I’ve been thinking a lot lately about the notion of “home”. I’ve moved around a lot over the years, through multiple states and too many addresses to count. Now that I’ve got a family of my own, my notion of home has shifted — is it the place where I grew up, or the place where my children are growing up? Or is home a more malleable concept, less rooted in place than in emotion? I delved into this a few months ago as it relates to sports and tradition, but there’s another way it manifests strongly, and that’s food.
Food is a deeply personal thing — what we eat helps define who we are and how we connect to others. At best, it can be a powerful encapsulation of sense, memory, and place. A familiar recipe can deliver us back home.
Perhaps you have a recipe like this — something that’s carried down from your parents, grandparents, old friends or distant places, something that immediately takes you to another place and time. If you’re lucky, it can conjure up feelings of comfort and stability, of a time when you didn’t have to have all the answers because someone else had them.
It doesn’t have to be anyone else’s definitive notion of a dish. Speaking about pizza, the food writer and editor Sam Sifton once described his personal theory of cognition:
“The first slice of pizza a child sees and tastes (and somehow appreciates on something more than a childlike, mmm-goood, thanks-mom level), becomes, for him, pizza… He will defend this interpretation to the end of his life.”
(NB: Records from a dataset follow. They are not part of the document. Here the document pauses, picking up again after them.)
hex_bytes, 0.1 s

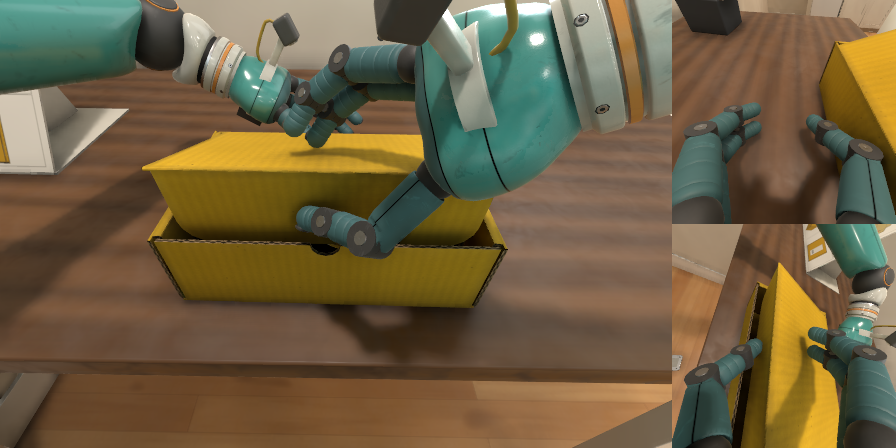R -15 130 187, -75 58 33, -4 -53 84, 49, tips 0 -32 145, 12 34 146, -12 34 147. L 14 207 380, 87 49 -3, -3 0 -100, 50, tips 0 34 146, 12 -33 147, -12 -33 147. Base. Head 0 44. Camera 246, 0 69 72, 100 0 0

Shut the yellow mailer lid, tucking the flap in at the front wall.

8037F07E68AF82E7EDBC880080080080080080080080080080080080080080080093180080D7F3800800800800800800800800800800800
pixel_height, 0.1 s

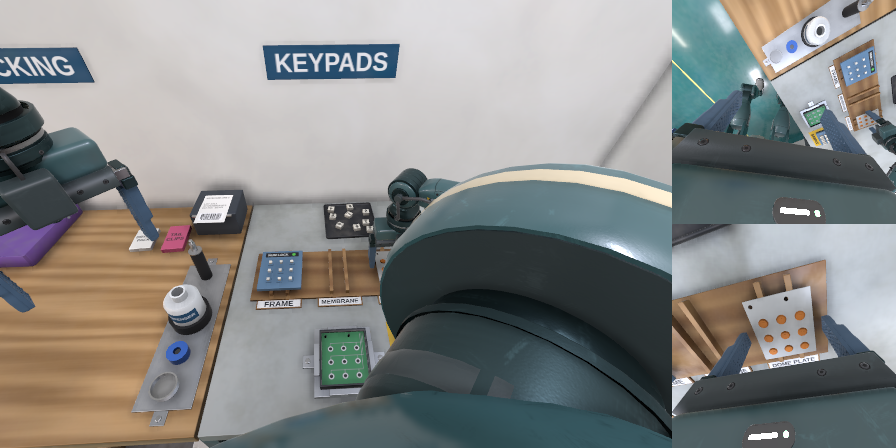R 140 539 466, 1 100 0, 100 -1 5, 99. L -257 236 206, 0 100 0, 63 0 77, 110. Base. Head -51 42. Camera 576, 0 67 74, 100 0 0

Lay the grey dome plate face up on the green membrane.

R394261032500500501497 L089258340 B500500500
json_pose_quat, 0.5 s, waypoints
My beloved family dish, the food that delivers me home every time I have it, is my mother’s pastitsio — a lasagna-like Greek casserole featuring tubular pasta and spiced ground beef baked with cheese and a rich, nutmeg-scented bechamel. We have no Greek heritage whatsoever — Mom picked it up from a cookbook decades ago and it’s been grafted onto our family heritage simply by merit of being delicious.
I’ve ordered it from Greek restaurants in my adult life, and it’s never been what I wanted it to be. Something’s different.
I’ve established quite a habit around here of messing with food concepts — combining Nashville Hot Chicken flavors with Indiana-style pork tenderloin, or rolling halal cart-style chicken and rice into arancini-like balls. It’s fun to experiment, and I’m never going to stop getting silly with things in the kitchen. When it comes to a family recipe, though? There’s love and care and tradition rooted in making it exactly the same way as it’s always been made, recreating that experience of home, sharing it with my children in the same way I hope to share my values.
I wouldn’t think of changing a thing.
To that end, here’s the recipe, completely unedited.
I found this in a 12-year-old email, which likely marks the first time after college that I requested it because I missed home and wanted to make it myself.
1 medium onion, chopped
1 clove garlic, minced
2 tablespoons olive oil
1 1/2 lbs. ground beef
2 dashes cinnamon
1 eight-ounce can tomato sauce
Margarine
1/4 cup flour
2 cups skim milk
dash pepper
nutmeg
1/3 cup grated parmesan cheese
8 ounces ( or more) small elbow macaroni
2 eggs
8 ounces coarsely shredded cheddar cheese
Saute onion and garlic until soft.
Crumble in beef and cook until brown.
Pour off fat, stir in cinnamon and tomato sauce, and set aside
Melt 3 tablespoons margarine in saucepan and stir in flour.
Add milk and cook, stirring until thick.
Add pepper and a pinch of nutmeg and the parmesan cheese.
Cook macaroni in boiling water until tender.
Drain well and put back in pot.
Break in eggs and add 2 tablespoons margarine.
Beat briskly with wooden spoon until well mixed.
Butter a shallow 2 1/2 quart baking dish and layer ingredients as follows:
Put half the macaroni in dish, all the meat, half the cheddar cheese,
remaining macaroni, then the white sauce. Sprinkle on remaining cheddar
cheese, dot with margarine and sprinkle with nutmeg.
Bake in preheated 375-degree oven for one hour.
My brother would be upset that I shared this, as he considers it a family secret. He does not subscribe to this newsletter.
This dish might be even better the next day, as everything’s set up and it slices more cleanly. Perfect for grabbing a midnight snack when back home or just pretending to be.